Patients with an overwhelming risk of developing severe lymphedema and contracture (bulky disease, extensive surgery and/or radiation, recurrence, reoperation), were offered VOLT at the time of axillary/groin dissection at a tertiary-cancer center between 2016 to 2021. Demographic data, volume measurements, QOL scores, cellulitis episodes, compression use, and range of motion were recorded.
A total of eleven patients, nine females (82%) and two males (18%), with an average age of 52.1 14.0 years, underwent immediate reconstruction with VOLT at the time of axillary (n=7, 64%) or groin (n=4, 36%) dissection. The mean BMI was 27.6 3.8 kg/m2. No intraoperative complications were observed (0%). The mean follow-up time was 22.0 months. Lymphedema, defined as volume differential > 10%/LDEX > 6.5 developed in one patient. All patients maintained full range of motion with no pain (n=11, 100%). Only one patient used a compression garment occasionally (9%). Additionally, patients did not appear "radiated" with a satisfactory cosmetic result.
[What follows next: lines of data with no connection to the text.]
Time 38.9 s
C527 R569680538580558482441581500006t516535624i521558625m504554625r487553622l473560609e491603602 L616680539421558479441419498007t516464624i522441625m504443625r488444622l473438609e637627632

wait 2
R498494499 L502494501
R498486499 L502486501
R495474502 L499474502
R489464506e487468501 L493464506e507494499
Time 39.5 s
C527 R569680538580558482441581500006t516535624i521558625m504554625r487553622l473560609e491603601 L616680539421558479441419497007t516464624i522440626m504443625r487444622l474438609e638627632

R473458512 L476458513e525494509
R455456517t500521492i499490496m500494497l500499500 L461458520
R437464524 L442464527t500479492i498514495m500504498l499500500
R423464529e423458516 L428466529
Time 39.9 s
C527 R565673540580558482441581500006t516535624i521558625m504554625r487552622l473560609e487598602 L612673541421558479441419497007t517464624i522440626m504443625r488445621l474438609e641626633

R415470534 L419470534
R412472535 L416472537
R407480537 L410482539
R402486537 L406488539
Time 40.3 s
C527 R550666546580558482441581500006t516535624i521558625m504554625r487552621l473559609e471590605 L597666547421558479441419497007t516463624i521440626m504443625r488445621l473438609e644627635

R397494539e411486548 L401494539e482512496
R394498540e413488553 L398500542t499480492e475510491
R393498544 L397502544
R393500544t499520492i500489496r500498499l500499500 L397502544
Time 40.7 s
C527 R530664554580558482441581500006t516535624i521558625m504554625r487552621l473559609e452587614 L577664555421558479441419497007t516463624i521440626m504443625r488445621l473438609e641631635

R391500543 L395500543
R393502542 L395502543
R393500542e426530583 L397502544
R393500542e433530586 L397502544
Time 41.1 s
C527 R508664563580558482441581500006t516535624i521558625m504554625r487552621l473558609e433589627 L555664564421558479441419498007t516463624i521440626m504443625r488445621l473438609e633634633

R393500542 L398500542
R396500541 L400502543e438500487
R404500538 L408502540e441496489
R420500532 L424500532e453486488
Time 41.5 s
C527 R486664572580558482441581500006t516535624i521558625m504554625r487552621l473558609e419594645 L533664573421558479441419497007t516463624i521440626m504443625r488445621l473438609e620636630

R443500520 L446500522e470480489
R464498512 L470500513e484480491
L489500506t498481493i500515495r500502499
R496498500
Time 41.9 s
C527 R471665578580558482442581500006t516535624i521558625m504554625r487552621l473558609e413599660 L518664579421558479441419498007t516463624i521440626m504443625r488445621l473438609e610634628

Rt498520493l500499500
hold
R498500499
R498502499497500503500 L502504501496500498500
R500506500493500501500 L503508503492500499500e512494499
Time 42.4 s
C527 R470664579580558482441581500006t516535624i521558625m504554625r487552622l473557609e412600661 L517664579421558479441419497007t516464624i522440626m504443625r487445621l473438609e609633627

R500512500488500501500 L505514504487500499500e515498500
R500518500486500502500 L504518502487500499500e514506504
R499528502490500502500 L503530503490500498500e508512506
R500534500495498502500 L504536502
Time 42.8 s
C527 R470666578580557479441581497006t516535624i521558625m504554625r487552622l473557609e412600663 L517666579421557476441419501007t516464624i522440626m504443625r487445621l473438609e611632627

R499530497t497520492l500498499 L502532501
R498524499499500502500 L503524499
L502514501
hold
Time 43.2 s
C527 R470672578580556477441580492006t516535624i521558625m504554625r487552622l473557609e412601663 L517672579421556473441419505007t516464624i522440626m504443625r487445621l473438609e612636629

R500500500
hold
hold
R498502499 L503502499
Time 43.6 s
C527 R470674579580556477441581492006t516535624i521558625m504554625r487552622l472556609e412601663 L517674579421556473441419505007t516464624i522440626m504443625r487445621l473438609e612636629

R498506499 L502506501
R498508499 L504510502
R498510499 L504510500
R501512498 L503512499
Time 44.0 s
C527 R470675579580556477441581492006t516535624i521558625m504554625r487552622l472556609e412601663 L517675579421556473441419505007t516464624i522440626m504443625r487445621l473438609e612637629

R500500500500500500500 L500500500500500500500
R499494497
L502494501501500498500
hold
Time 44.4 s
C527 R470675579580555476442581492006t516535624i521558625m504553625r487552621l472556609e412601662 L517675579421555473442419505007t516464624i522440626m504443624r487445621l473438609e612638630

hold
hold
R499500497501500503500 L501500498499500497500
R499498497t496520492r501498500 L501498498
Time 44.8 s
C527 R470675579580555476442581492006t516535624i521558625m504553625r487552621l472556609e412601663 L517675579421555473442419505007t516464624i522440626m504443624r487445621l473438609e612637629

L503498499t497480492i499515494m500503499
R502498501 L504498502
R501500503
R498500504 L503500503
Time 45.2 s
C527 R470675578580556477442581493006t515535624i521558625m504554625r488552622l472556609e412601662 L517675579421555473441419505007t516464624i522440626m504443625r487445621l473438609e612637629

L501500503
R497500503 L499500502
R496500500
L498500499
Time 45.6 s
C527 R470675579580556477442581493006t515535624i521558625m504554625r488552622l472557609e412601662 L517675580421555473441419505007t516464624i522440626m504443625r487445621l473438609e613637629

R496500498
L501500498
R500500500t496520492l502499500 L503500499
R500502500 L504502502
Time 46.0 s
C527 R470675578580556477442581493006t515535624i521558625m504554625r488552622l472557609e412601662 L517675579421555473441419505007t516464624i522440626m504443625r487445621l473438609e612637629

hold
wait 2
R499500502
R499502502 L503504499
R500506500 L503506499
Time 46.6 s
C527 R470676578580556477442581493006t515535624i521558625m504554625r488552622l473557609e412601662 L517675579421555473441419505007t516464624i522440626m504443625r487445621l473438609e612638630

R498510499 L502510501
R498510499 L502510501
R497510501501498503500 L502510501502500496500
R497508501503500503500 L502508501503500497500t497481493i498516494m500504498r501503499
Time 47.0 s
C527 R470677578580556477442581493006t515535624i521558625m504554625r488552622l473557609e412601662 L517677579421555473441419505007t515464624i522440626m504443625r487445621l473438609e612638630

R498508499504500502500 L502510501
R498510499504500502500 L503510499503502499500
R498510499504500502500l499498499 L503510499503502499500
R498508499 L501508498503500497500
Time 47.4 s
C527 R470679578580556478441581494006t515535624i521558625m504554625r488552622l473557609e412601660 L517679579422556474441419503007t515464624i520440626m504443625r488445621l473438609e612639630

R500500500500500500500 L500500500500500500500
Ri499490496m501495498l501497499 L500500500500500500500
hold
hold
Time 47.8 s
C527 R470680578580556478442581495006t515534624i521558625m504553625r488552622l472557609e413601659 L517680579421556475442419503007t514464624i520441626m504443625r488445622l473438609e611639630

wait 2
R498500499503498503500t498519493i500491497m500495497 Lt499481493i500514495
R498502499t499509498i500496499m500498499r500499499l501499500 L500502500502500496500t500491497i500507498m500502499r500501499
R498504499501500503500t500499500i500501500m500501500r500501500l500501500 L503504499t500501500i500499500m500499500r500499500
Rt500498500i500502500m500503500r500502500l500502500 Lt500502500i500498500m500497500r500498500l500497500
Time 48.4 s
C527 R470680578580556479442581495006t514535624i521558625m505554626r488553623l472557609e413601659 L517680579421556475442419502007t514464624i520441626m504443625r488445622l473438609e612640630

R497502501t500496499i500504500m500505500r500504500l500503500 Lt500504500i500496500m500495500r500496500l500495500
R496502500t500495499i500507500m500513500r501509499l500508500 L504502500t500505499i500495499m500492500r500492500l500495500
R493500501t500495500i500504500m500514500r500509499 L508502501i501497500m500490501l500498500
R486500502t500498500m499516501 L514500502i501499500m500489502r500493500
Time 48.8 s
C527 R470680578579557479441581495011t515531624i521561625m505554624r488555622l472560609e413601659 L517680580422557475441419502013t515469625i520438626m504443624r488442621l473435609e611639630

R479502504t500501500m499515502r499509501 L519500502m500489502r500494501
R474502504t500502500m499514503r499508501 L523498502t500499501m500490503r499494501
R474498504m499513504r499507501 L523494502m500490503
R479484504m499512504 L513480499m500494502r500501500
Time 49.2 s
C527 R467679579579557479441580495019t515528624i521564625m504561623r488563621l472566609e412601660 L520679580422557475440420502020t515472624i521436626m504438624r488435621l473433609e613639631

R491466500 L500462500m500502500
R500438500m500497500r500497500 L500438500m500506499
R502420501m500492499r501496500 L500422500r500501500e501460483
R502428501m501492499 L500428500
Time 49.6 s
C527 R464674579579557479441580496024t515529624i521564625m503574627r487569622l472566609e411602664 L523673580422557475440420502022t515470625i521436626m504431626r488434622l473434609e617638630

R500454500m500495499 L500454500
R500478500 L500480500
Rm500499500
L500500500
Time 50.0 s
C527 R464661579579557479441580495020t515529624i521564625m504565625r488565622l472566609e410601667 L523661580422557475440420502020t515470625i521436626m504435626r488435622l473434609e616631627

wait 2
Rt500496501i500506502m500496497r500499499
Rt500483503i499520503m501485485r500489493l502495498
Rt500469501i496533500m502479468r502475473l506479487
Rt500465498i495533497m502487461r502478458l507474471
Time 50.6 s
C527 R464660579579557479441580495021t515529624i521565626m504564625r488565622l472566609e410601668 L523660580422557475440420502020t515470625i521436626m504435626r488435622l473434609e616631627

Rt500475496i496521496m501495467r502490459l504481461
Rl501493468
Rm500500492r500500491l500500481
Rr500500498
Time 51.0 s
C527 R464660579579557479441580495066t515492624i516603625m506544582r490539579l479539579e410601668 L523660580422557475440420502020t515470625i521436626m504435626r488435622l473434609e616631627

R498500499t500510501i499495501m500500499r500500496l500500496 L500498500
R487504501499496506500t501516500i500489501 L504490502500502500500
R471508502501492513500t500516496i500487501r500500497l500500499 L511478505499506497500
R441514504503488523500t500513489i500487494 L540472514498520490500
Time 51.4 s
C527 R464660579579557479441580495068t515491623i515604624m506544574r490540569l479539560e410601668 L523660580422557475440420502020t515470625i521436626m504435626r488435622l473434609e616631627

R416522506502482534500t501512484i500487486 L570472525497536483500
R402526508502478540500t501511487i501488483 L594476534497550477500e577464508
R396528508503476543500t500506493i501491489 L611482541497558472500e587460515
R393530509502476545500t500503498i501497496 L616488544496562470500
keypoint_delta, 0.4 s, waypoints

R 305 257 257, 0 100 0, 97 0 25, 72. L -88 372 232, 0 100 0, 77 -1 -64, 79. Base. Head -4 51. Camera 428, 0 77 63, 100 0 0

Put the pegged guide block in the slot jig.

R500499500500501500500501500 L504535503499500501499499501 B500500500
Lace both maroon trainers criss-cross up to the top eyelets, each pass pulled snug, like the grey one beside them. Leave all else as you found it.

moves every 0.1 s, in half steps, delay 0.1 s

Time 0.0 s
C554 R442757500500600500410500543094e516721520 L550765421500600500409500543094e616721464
This is the first study to report ILR with VOLT. VOLT is a safe and reliable option for immediate-reconstruction of the highest-risk patient group who are almost certain to develop not only lymphedema but severe contracture and functional disability. Therefore, the authors recommend the use of VOLT in patients undergoing either an extensive lymph node dissection or postoperative radiation.